Crude-oil futures fell Friday despite an improving U.S. jobs picture as traders focused on declines in equities markets and a stronger dollar.
Light, sweet crude oil for February delivery settled 25 cents, or 0.3%, lower at $101.56 a barrel on the New York Mercantile Exchange after trading as high as $102.80 earlier in the session. Brent crude oil on the ICE Futures exchange rose late in the session to trade 80 cents higher at $113.06 a barrel.
After trading higher early Friday, a lower opening for the U.S. stock market held oil futures in negative territory. Equities have served as a guide for oil prices in recent months, and worries about Italy's debt situation kept investors from cheering an improving U.S. employment picture.
A stronger dollar against the euro also took some wind out of the oil market. A rising dollar typically weighs on oil as it makes crude oil more expensive for buyers in other currencies.
"All the good news was quickly discounted," said Dominick Chirichella, an oil analyst at the Energy Management Institute. "The European bad news was once again accentuated...and intra-day the correlations have been really tight."
Oil prices initially surged after the Labor Department reported nonfarm payrolls rose by 200,000 last month, with private companies adding 212,000 jobs. The unemployment rate also declined to 8.5% in December, the lowest level since February 2009.
"On the whole, this is a good report," said Matt Smith, oil analyst at Summit Energy, of the employment report but he noted that the market was already expecting improving jobs numbers following a private report on the job situation on Thursday.
Friday's decline provided another roadblock in crude oil's latest rally above $100 a barrel. After pushing towards $104 earlier in the week, a report Thursday signaling weak U.S. demand for crude oil reversed the surge.
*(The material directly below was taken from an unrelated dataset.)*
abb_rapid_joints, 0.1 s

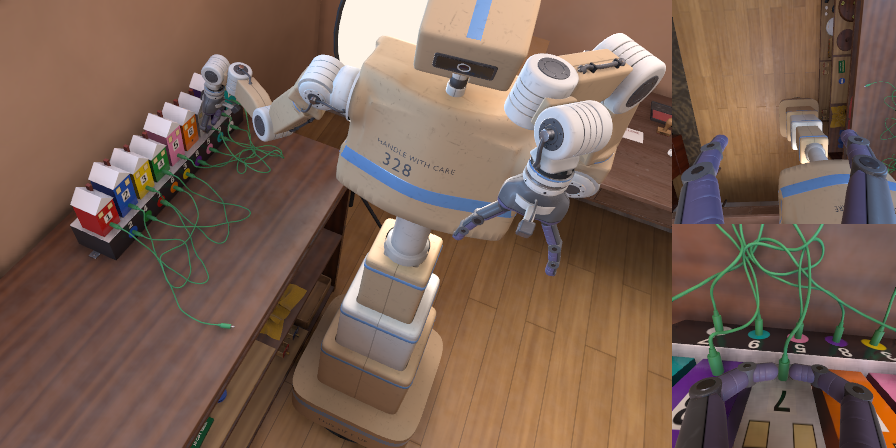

The Energy Department reported that stockpiles of oil and fuel stockpiles rose in the week ended Dec. 30, while demand fell to 14-year lows for the last week of the year.
Meanwhile, investors are keeping close watch on the Persian Gulf. Iran has ratcheted up tensions there by threatening to close the Strait of Hormuz, the world's most important oil transit chokepoint with a third of waterborne oil trade passing through the two-mile-wide strait each day.
The U.S. has made clear it doesn't plan to allow Iran to close the transit route.
In a research report Friday, J.P. Morgan said other Middle East exporters likely have enough spare oil-production capacity to replace Iran's exports should a European Union embargo on Iranian oil move forward.
"There is a brief window in the coming months where there is probably enough slack in the system to cover the loss of virtually all Iranian exports," said J.P. Morgan analyst Lawrence Eagles in the report.
Traders said a premium has already been built into current oil prices, though any escalation toward conflict in the strait would likely send prices higher, at least initially.
Front-month February reformulated gasoline blendstock, or RBOB, settled 1.51 cents higher at $2.7516 a gallon. February heating oil recently traded 3.14 cents higher at $3.0702 a gallon.